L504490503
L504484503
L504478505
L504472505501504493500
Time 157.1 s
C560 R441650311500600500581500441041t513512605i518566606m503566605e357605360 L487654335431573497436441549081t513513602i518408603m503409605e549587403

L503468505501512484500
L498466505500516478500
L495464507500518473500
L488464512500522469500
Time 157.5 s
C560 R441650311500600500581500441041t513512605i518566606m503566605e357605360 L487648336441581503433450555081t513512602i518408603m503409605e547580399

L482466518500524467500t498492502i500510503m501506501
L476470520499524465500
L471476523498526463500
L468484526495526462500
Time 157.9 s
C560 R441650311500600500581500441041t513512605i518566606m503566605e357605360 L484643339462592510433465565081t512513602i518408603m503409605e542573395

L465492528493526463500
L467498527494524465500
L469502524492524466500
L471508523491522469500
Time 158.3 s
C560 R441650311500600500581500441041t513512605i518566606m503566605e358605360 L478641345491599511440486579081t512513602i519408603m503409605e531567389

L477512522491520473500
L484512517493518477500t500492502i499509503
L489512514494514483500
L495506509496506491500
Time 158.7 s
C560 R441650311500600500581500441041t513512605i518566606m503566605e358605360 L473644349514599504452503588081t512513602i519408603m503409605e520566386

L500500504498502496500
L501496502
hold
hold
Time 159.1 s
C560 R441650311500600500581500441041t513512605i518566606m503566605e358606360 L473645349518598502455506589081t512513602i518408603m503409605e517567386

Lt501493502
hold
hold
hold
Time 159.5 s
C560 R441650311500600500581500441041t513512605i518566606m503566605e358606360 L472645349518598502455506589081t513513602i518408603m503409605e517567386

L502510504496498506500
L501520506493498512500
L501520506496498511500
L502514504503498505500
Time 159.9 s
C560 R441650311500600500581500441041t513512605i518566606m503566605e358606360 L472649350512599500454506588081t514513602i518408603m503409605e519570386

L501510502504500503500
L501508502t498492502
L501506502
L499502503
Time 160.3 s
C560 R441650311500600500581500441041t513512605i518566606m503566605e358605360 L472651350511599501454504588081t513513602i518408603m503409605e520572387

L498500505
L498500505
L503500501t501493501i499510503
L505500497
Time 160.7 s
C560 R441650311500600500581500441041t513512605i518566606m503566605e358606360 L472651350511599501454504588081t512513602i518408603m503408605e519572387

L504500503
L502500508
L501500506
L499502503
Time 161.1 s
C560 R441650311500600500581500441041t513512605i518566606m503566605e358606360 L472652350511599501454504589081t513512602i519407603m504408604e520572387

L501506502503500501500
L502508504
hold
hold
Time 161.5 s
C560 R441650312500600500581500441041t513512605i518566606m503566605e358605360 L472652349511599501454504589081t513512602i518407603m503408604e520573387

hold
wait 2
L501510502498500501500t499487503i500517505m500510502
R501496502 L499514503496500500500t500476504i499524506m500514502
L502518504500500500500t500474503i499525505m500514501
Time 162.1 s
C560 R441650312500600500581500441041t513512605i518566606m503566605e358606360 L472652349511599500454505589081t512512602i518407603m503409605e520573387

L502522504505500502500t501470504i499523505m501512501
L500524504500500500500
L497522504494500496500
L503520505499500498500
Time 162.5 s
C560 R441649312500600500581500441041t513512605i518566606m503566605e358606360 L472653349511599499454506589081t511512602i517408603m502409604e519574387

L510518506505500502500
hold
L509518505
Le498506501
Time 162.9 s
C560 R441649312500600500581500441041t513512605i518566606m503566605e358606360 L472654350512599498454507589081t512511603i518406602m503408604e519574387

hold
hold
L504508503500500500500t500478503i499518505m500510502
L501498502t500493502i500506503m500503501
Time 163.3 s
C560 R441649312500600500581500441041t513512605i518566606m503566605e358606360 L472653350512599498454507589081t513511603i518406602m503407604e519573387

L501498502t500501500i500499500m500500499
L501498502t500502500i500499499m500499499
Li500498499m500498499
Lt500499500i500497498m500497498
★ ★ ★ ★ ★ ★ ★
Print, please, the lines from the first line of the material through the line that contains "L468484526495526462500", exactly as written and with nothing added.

L504490503
L504484503
L504478505
L504472505501504493500
Time 157.1 s
C560 R441650311500600500581500441041t513512605i518566606m503566605e357605360 L487654335431573497436441549081t513513602i518408603m503409605e549587403

L503468505501512484500
L498466505500516478500
L495464507500518473500
L488464512500522469500
Time 157.5 s
C560 R441650311500600500581500441041t513512605i518566606m503566605e357605360 L487648336441581503433450555081t513512602i518408603m503409605e547580399

L482466518500524467500t498492502i500510503m501506501
L476470520499524465500
L471476523498526463500
L468484526495526462500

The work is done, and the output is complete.